When you’re feeling well-resourced, those same foods can seem indulgent. Over-the-top. Even unappealing.

Yet when you’re avoiding a predicament, uncertain where your life is going, or unwilling to do whatever it takes to get your life moving in the direction you want, those chocolate chips really sing your name.

Humans are susceptible to dessert because we’re hardwired to experience sugar in the same way we did in the ancestral context of scarcity.

But no longer are we scavenging for grapes in the Savannah. Although such wiring means that desserts may always tease us, it’s also true that their appeal gets stronger within certain psychological contexts.

Let’s take a look at the mindsets that make streetcake seem like a fair friend, and how to pivot toward more of what we really want.

When we feel we’re missing something. In the Yoga of Eating, Charles Eisenstein frequently references food’s capacity to satisfy needs that our lives aren’t helping us meet. He says that the desire for ice cream is often a sign of a lack of sweetness in life.

This perspective is compelling — how often are we using tools that just miss the mark? Do we crave spicy foods when our lives lack zest? Do warm soups entice when the voice inside our head grows cold?

The urge for sweets may also befall us when perspectives of bitterness or anger arise — we’re looking to replace vitriol with sweetness.

Even if these foods temporarily relieve or bring pleasure, they solve the problem in an awkward, fumbling way.

If we examine the immaterial feelings that go into our appetites, how often would we find that our desires could be more satisfactorily met through strategies that were mimetic, just like the feelings that generated our desires in the first place?

Might staging a puppet show about our anger, or recording an album laced with our justifications for feeling bitter give us more far-reaching and sustained feelings of relief? It’s got to last longer than a milkshake, which, no matter how rich and delectable, never lasts more than 10 minutes.
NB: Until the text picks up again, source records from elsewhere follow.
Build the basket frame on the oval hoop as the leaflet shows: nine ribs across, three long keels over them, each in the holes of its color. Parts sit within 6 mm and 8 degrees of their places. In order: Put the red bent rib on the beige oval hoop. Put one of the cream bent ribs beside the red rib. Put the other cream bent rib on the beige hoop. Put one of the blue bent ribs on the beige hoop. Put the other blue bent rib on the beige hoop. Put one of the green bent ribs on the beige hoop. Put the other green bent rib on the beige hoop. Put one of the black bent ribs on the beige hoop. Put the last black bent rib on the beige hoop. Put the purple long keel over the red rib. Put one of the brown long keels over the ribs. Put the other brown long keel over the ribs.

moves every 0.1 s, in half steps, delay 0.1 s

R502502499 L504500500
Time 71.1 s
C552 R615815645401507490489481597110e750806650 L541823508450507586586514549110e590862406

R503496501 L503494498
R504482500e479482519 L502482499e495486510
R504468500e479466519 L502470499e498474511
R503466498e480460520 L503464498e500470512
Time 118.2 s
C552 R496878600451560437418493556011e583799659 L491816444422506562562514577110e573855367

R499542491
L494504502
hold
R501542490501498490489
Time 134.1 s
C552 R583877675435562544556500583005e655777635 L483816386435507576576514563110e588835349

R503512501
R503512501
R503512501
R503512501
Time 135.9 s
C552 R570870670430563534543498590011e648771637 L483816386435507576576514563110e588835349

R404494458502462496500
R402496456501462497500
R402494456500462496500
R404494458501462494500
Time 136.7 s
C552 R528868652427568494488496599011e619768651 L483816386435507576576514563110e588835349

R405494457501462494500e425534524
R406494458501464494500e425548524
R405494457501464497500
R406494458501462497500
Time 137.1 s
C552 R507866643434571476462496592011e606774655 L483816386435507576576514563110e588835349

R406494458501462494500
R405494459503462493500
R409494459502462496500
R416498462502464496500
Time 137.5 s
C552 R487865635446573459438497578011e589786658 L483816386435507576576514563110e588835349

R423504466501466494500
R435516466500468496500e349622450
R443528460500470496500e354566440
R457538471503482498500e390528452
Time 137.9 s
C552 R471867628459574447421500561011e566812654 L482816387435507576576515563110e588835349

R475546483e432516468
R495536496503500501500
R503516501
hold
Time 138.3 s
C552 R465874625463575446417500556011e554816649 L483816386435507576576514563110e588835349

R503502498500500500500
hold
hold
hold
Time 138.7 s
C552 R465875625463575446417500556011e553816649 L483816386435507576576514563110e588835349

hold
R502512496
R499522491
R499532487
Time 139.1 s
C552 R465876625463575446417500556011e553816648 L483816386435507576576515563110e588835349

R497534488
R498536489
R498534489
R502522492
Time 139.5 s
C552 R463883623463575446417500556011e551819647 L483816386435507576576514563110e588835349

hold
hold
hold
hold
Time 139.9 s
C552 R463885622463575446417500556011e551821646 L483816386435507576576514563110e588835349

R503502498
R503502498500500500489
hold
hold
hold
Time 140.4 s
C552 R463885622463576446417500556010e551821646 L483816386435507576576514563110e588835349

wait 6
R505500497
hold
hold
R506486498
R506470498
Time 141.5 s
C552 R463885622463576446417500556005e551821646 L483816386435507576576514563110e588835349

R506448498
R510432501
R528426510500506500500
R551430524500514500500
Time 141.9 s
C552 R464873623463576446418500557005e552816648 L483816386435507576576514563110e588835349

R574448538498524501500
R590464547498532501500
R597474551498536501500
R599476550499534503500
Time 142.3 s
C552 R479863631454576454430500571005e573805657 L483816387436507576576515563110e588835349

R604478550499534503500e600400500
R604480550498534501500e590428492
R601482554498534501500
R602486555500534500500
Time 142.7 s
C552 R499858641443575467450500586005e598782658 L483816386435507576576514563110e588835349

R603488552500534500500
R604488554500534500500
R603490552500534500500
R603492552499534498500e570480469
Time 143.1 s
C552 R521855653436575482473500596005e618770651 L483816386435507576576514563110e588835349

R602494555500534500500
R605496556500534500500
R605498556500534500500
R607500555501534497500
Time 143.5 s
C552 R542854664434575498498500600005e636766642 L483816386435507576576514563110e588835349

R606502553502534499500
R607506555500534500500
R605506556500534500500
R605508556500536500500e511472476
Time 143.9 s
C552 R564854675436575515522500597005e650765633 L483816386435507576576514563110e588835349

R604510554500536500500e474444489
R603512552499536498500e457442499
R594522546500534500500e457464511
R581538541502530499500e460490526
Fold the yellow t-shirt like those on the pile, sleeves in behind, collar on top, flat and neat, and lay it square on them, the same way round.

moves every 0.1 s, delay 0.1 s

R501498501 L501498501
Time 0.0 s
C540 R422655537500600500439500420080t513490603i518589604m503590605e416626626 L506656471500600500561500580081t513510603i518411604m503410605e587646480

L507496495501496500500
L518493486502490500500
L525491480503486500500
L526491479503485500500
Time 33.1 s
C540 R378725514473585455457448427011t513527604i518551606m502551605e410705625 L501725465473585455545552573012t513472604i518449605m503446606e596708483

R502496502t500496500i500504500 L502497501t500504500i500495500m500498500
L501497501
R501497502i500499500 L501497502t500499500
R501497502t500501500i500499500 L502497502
“You will never know what is enough unless you know what is more than enough.” — William Blake

When we crave pleasant company during times of inertia. Is it ever hard for you to do something, even when you can think of plenty of reasons why that thing is the best available option? Do you have motivation but just can’t seem to act on it?

This is a common pretext for emotional eating, that feeling of needing sustenance, needing psychological movement, but instead trying to resolve it via physical means.

When you’re feeling inert, journaling is often the better option. That might also seem burdensome to some readers, but consider it an act of concretizing your thoughts. Your writing need not follow grammatical rules or resemble anything you’d want another person to read.

You’re going to be thinking anyway. The process of putting your emotions into words and logically threading them together is going to help clarify why you’re having trouble moving forward. Being aware of why you’re unmotivated can often be enough to break the cycle.

The process may even give you insights that wouldn’t have come from internal processing alone.

And that’s because journaling is a method of dialoguing with yourself. Seeing your thoughts on paper makes them tangible, and in turn, gives them their own existence, independent of you.

In this sense, you will have more freedom to shape and orient your thoughts as you like.

When ice cream cones and birthday cakes become punctuation marks on otherwise strange social encounters. Before meeting people, have you ever thought, “If there weren’t going to be food, I wouldn’t even go”?

Desserts often demarcate elements of social situations we don’t have the language to negotiate.

Cake is often eaten shortly before people leave a dinner party. We get ice cream before parting ways with the old friend we’ve met for a walk.

Photo by Mark Cruz on Unsplash

I often wonder what it would be like if everyone made an agreement to be as upfront and clear about their inner lives as possible. Despite all the harsh truths, I believe this would paradoxically bring everyone closer.

It’s alienating when we get the sense that a hangout is an obligation to both parties. Or when we both want to end an interaction but neither of us know how to do it.

Wouldn’t it be better if we were just transparent with each other? Might this introduce more humor and freshness into our lives?

Radical honesty could remind us that it’s possible to care very much about a person while not always wanting to do everything that goes along with seeing them.

If you’d like to spend time with people but avoid trans fats, those dark angels that degrade the lining of your blood vessels, replace those goodbye pastries with careful, honest language.

We’re more likely to get offended by people when they express hurtful things with clichés or platitudes.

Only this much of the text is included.